Why did the new regime not scrutinise the previous two summer windows under Ten Hag and flag the iffy hit rate of buying Dutch-schooled players? Sir Dave Brailsford can don a club suit, be shadowed by a nepo-baby personal assistant and stare at the pitch pensively, but cycling is his wheelhouse. He should be gone in a jiffy.
The Premier League website says Andre Onana has committed four errors leading to a goal in 18 months. Whatever one's definition of that is, it is considerably more.
He was culpable for Brighton's second and third goals, Manuel Ugarte's own goal for Southampton was saveable, as was Mohamed Salah's penalty.

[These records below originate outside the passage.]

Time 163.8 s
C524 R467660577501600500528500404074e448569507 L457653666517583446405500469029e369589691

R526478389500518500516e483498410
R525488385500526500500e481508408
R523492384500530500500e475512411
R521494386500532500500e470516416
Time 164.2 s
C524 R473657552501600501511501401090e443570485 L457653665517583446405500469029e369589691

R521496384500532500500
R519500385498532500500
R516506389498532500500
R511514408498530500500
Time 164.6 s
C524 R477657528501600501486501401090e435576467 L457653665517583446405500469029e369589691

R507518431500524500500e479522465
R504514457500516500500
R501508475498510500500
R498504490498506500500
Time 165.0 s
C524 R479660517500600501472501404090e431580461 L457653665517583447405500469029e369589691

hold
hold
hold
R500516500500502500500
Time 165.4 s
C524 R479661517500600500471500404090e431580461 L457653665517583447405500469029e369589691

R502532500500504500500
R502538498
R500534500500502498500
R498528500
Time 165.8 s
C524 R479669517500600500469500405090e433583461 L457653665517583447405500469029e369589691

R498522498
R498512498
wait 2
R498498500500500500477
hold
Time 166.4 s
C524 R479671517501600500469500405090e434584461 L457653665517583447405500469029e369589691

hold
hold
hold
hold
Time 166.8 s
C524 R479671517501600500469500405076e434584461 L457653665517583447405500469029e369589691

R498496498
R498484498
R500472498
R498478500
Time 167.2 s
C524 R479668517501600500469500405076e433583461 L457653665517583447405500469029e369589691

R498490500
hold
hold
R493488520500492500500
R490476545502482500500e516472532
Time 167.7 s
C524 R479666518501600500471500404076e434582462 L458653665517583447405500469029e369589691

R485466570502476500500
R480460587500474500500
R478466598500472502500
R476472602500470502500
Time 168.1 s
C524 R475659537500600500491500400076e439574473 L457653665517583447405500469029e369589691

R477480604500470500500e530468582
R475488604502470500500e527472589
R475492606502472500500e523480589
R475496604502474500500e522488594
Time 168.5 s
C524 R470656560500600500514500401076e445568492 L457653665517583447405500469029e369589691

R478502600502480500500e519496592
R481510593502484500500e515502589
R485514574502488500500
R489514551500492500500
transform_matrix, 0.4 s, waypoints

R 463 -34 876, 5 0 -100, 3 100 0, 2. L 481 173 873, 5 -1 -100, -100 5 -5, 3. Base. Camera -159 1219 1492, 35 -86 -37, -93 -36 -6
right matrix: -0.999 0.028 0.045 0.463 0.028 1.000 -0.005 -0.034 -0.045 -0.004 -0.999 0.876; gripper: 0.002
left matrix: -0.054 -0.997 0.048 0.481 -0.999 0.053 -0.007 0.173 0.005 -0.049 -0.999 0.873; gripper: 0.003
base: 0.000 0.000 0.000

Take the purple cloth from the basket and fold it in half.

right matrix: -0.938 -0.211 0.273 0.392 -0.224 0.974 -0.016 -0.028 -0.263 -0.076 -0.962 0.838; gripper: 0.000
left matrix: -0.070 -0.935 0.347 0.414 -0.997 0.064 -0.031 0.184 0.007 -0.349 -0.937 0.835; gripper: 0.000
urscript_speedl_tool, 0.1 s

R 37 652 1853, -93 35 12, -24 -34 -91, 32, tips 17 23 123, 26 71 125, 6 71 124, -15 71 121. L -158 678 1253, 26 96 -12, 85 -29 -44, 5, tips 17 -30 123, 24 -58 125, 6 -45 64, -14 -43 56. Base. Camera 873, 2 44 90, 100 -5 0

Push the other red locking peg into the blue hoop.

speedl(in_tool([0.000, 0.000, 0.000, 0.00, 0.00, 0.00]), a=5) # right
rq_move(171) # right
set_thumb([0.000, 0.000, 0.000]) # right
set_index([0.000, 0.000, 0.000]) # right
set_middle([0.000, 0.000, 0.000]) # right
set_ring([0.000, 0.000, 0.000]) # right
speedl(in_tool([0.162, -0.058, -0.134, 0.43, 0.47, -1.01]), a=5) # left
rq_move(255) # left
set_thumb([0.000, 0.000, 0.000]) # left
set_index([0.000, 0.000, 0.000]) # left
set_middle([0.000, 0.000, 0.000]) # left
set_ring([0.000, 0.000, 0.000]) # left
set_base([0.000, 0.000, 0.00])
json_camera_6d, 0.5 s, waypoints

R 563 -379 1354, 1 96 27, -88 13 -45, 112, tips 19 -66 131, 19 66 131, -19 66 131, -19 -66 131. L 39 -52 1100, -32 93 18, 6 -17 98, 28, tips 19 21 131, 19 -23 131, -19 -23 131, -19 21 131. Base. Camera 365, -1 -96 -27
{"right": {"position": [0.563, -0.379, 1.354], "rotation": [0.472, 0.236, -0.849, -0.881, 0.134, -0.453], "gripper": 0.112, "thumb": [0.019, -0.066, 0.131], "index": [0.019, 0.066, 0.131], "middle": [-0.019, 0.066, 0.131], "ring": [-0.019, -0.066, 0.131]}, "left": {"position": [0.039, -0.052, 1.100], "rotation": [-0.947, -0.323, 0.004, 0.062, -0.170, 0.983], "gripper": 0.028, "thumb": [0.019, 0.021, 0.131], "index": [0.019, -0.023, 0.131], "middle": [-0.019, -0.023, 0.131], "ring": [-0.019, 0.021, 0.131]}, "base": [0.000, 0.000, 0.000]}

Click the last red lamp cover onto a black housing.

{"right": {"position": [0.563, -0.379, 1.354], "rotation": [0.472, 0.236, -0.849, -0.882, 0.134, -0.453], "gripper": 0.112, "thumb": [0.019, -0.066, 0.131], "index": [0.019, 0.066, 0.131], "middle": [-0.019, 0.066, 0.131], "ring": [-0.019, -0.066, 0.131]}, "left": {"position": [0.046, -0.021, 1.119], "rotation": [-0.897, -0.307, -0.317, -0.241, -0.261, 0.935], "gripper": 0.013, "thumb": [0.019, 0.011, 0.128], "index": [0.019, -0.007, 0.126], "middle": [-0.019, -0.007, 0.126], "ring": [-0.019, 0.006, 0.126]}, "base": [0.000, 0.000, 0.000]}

That's four saveable goals let in in 2025 already. A bullish goalkeeper would have prevented both of Arsenal's goals from corner kicks.
Onana was enjoying a dependable season until December but he has failed the two-year probation period United used to abide by. He was available on a free in the summer Ten Hag moved to Manchester but was bought 12 months later for £47.2m.
That is not even the worst set of circumstances for a signing. Casemiro and Antony were panic buys, Rasmus Hojlund conveniently became Ten Hag's stablemate at SEG International, United have accepted dead wood from elite European clubs whose slipstream they used to be in.
As United have unravelled with two wins in ten league fixtures, they have taken a knife to their identity. Any academy sale is now fair game.
United should be dedicating resources to offloading the wantaway Rashford or the appalling Antony. There has been just as, if not more, noise around Alejandro Garnacho and Kobbie Mainoo.
At least they are only 14 points shy of the magic 40 to avoid relegation.